Fintechs could take 30% of Mexican banking market
FT, June 21, 2017
By Stephen Woodman
With long queues, high fees and low cash machine coverage, Mexican banks have a reputation for poor customer service. A recent Gallup poll found that more than three in four customers were indifferent to, or unhappy with their bank.
This is creating an opportunity for new fintech — financial technology — challengers. They are focusing in particular on people who have not had access to banking services before.
Finnovista, a fintech start-up accelerator, believes these upstarts could take up to 30 per cent of Mexico’s banking market in the next decade, with retail banks and payment services particularly vulnerable. More than half of Mexico’s fintech companies are focused on payments and remittances or lending.
Some 158 fintech companies operate in Mexico, the second highest number in Latin America after Brazil. One of them is Albo, which offers smartphone banking services.
“Mexican banks are very inefficient,” says Ángel Sahagún, co-founder of Albo. “If you have any problem you have to visit a branch and queue for 30 minutes. Young people, in particular, have higher expectations.”
Albo, which launched in October 2016, is still relatively small, with around 5,000 clients. But Mr Sahagún is hoping to join fellow Mexican fintech stars such as Clip, which provides credit card readers for mobile devices, Kubo Financiero, a peer-to-peer lender, and Kueski, a micro-lender, all of which have secured serious investment.
Many ventures have prospered by addressing gaps in the traditional banking model. The World Bank estimates that 61 per cent of Mexican adults are without a bank account and there are only 14 bank branches per 100,000 inhabitants, compared to 33 in the US.
The problem of low bank branch coverage is compounded by Mexico’s under-developed transport infrastructure. In 2015, the government’s National Survey for Financial Inclusion said the average travel time to a bank branch — by car, bus or on foot — was 42 minutes in rural areas and 22 minutes in urban settings.
The same survey found that half of the adults without a bank account said this was because their income was “insufficient or variable”.
Financial education seems to play a major role. More than half of adults surveyed did not know of the existence of basic accounts that do not charge fees.
Financial exclusion in Mexico is a problem but “also an opportunity,” says Francisco Meré, the director of Bankaool, which became the country’s first online-only bank in 2012.
Mexico is already a regional hub for start-ups focused on financial inclusion. Finnovista estimates that Mexico accounts for 35 per cent of all the fintech companies in Latin America catering for the underbanked or unbanked.
Although traditional banks are also keen to reach new customers, they still depend heavily on human resources.
“The cost of engaging a customer through technology is a fraction of using a branch,” says Mr Meré.
The Pew Research Center found that smartphone ownership in Mexico reached 35 per cent in 2015, while only 29 per cent of adults accessed credit, according to government statistics.

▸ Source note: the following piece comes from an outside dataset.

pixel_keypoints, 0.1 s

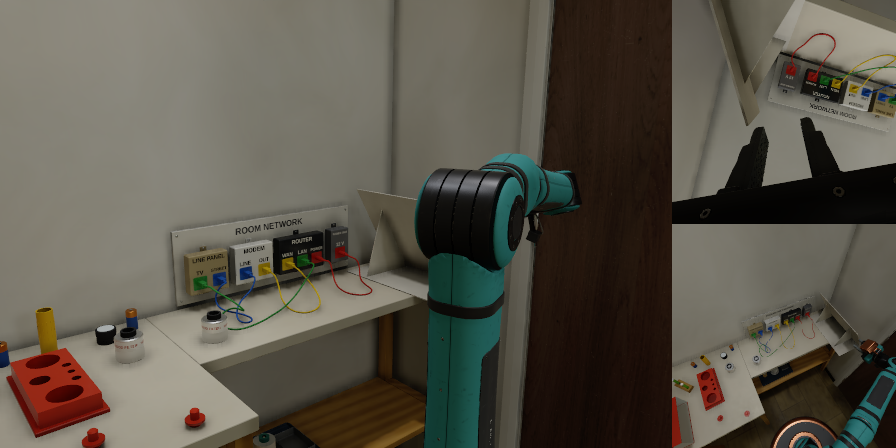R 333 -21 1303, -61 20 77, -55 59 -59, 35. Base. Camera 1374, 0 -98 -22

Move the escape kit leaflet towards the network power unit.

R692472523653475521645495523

Mexico’s banks have also failed to provide for the country’s micro, small and medium-sized firms.
Although these made up more than 99.8 per cent of Mexico’s enterprises in 2014, they received only 11.1 per cent of total bank credit for businesses, including loans, overdrafts and credit cards.
Now, peer-to-peer lending platforms such as Kubo Financiero have seized on the opportunity to match savers with borrowers.
“Our goal is to penetrate areas where financing is too expensive,” says Vicente Fenoll, who founded Kubo in 2011.
Faced with rapid fintech growth, the Mexican government has proposed new laws to regulate such activity. A draft bill, coming before Congress in September, targets crowdfunding, cryptocurrencies and payment technology.
Fintech firms could be required to register and to link their operations with a bank account in order to protect consumers and help detect money laundering.
Crowdfunding companies could also be asked to submit their methodology for borrowers’ risk to the National Banking and Securities Commission (CNBV). Some fintech entrepreneurs are concerned that the proposed law could lead to heavy compliance costs, stifling investment in the industry.
Others, however, feel a regulatory framework would improve the credibility of fintech in Mexico.
“It will involve additional costs,” says Mr Fenoll. “But ultimately, I think regulations will build confidence among users.”